The Compact Flash Association (CFA) finally published a list of all VPG certified memory cards that provide a guarantee that they will work with certain functions of all supported cameras, including Sony cameras that require the certification.
Memory cards have always been confusing with their huge list of amorphous icons, speed promises, and other logos. With the advent of CFexpress it got even more confusing with the addition of the Video Performance Guarantee (VPG) certification and, further, actual requirements for it in certain cameras. However, while these requirements are listed found in camera manuals, it isn’t front-and-center. Adding to the issue, most photographers aren’t used to looking for anything beyond promised speed marks at the point of purchase.
This is particularly important for Sony photographers as some cameras actually require a specific firmware flag that confirms it has at least VPG200 certification in order to allow access to the highest video recording levels. If that flag isn’t detected, the camera will “gray out” the selection in the menu.
Unfortunately, some companies have faked this firmware flag without actually getting their cards certified, which could cause the card to fail under the stress of those higher data rates without the photographer understanding why.
From previous coverage of this issue:
The entire point of the VPG logo is to give consumers some level of confidence that what they’re buying will actually work as advertised. Other memory card formats work on an honor system: a company tests internally and says it will perform a certain way and that’s the end of the story. The CFA wanted to actually hold companies to a real standard and that means consumers should have more confidence in a product.
Unfortunately, this isn’t really communicated well to the buyer and as a result, some companies have been able to treat the space like the wild west.

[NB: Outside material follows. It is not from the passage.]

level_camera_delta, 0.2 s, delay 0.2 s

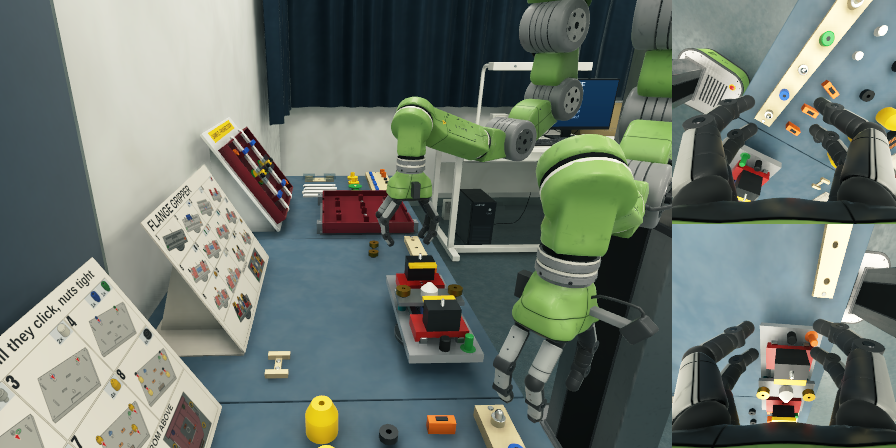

The CFA was, previously, not publishing verified card manufacturers on its website, instead relying on the consumer to check for the little “VPG” logo on cards themselves, which didn’t help clear the muddied waters much. That, gratefully, has changed.
The CFA has published a complete list of manufacturers who have actually passed its rigorous VPG testing and only eight manufacturers have made the cut, some with as few as one card that made the cut: Delkin, Exascend, Lexar, Nextorage, Phison, Prograde Digital, SanDisk, and Sony.
The list above only contains the cards that passed VPG certification as of February 2024. Expect this list to grow over time.
Before purchasing their next card, photographers should check the CFA’s official list to assure the performance they’re looking for is supported by the card they’re about to buy. With the high price of CFexpress cards, this step is one photographers and filmmakers shouldn’t skip.